Exploring disk failures and poor network performance.

Uh oh! A disk failed. It was always going to be a bit of experiment about whether the WD Blue SSD's were going to be up to the task of running VM's, but I didn't expect that I would be seeing problems so soon. I woke up yesterday to find FreeNAS was a touch unhappy and that one of the arrays was degraded.

It looks as though the disk has totally failed:

Dashboard view, showing that the pool is degraded
FreeNAS shows the disk as unavailable

FreeNAS thinks that the disk affected is unavailable, this is a behaviour I kind of expected because the HP Smart Array utility will prevent the logical drive from being presented to the OS if there is any kind of issue. I have also done a reboot on the box to see if it was something weird like the drive needing to be pulled and put back in, but that doesn't seem to be the case.
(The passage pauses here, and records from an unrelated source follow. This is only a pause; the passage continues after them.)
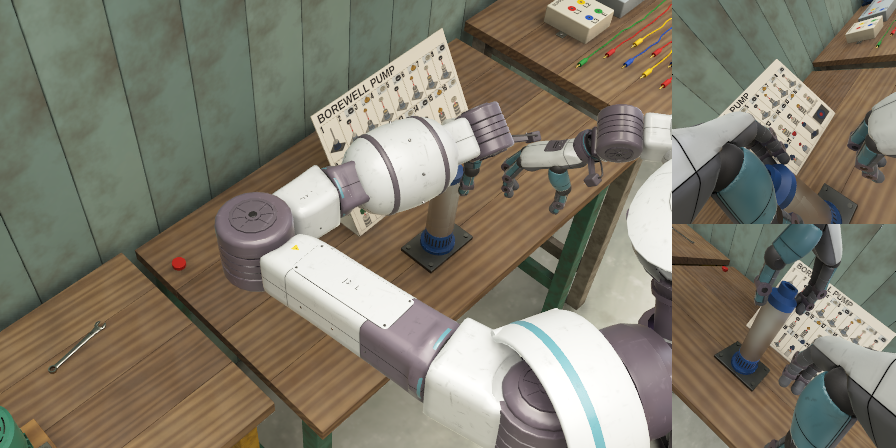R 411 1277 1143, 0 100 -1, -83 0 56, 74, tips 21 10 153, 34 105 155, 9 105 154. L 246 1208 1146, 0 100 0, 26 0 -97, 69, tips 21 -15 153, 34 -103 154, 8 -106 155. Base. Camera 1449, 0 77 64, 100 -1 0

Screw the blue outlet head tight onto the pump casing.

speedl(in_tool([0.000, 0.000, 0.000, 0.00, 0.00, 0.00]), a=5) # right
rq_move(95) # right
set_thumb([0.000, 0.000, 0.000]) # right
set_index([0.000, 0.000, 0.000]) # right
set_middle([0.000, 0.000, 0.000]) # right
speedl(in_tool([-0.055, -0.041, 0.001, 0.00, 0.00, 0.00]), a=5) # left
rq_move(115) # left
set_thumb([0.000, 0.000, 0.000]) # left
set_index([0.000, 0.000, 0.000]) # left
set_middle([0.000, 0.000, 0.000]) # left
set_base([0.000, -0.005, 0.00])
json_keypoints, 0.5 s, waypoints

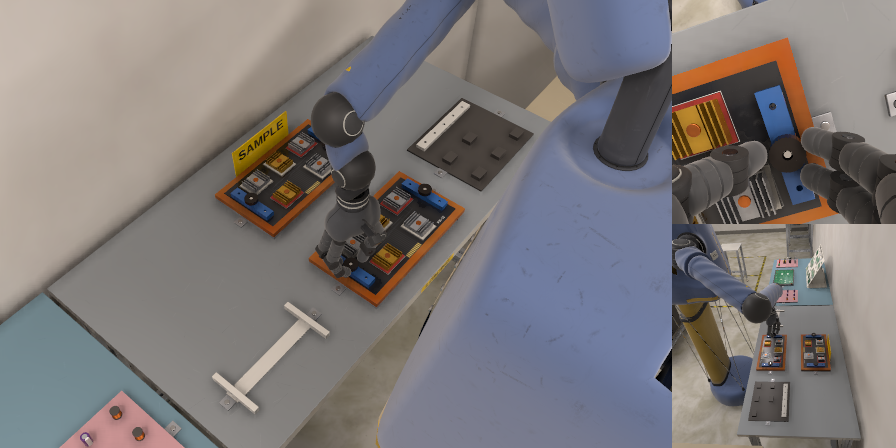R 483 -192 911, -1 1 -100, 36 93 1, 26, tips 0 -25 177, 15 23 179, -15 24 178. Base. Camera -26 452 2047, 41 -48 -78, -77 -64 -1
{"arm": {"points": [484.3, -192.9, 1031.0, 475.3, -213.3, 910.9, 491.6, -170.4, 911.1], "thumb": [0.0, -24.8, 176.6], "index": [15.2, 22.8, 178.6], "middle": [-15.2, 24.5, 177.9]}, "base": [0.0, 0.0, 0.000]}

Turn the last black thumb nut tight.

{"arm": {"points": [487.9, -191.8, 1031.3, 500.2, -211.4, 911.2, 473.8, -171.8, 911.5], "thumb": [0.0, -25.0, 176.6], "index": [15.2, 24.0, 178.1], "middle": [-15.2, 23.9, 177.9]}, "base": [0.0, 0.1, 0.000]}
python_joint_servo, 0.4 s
ILO is unhappy with the failed drive

Even ILO seems to suggest that the disk has totally failed. There is no way that this disk has managed to get anywhere near the TBW (TerraBytes Written) for this disk. I originally selected it because of a reasonable balance between cost (factoring in the possibility of failures) and performance. This could be a mistake, we will see if any more failures happen on the array. This failed disk should be covered under warranty, so it'll be interesting to see what WD have to say, I'm expecting to be able to RMA it and have a replacement sent out.

In other news I also ran into a bunch of issues with throughput on the FreeNAS box with iperf. I was able to get full (near as damn) line speed when receiving on the FreeNAS box, and a petty 480mbps upstream when transmitting. At first I thought my problems were being caused by buffer settings in FreeNAS itself, but after tweaking and tuning them nothing seemed to be helping. In a last ditch effort to try and sort it before I threw my toys out of the pram and made a switch to CentOS 7 and building the iSCSI targets by hand I swapped out the Chelsio T420-CR that I had with a new one that I had spare from the original build of this environment.
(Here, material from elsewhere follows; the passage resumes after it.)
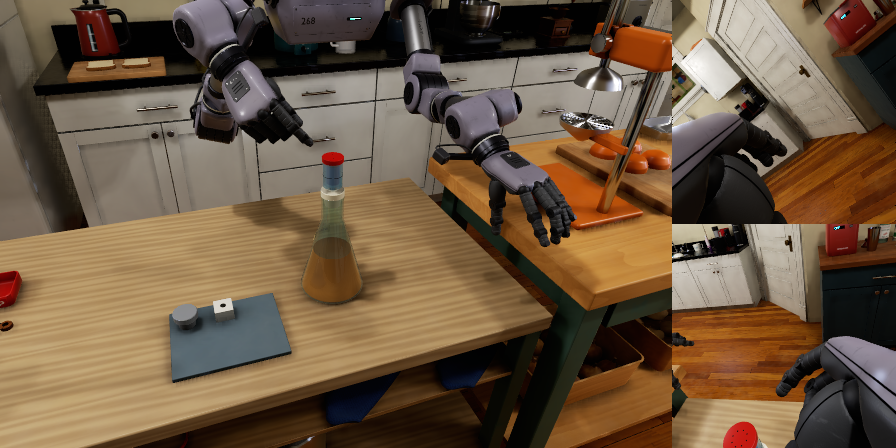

As it turned out the new card that I put in had an older version of firmware installed - 1.19 vs 1.24 and I later discovered that FreeBSD ships the Chelsio drivers as part of the kernel and part of what the driver does is to load an appropriate version of the firmware onto the card - only this time it didn't. I had broken my own cardinal rule and updated the firmware on the cards - based on experiences I had a while ago with Mellanox Connect-X3 40Gbe cards that I'm running in production. It turns out that updating the firmware on the FreeNAS box was a bad idea and caused the performance issues I saw.

Annoying problem to have, but in the end I managed to get the hardware offloading working correctly too (it was just a case of setting TOE on the interface).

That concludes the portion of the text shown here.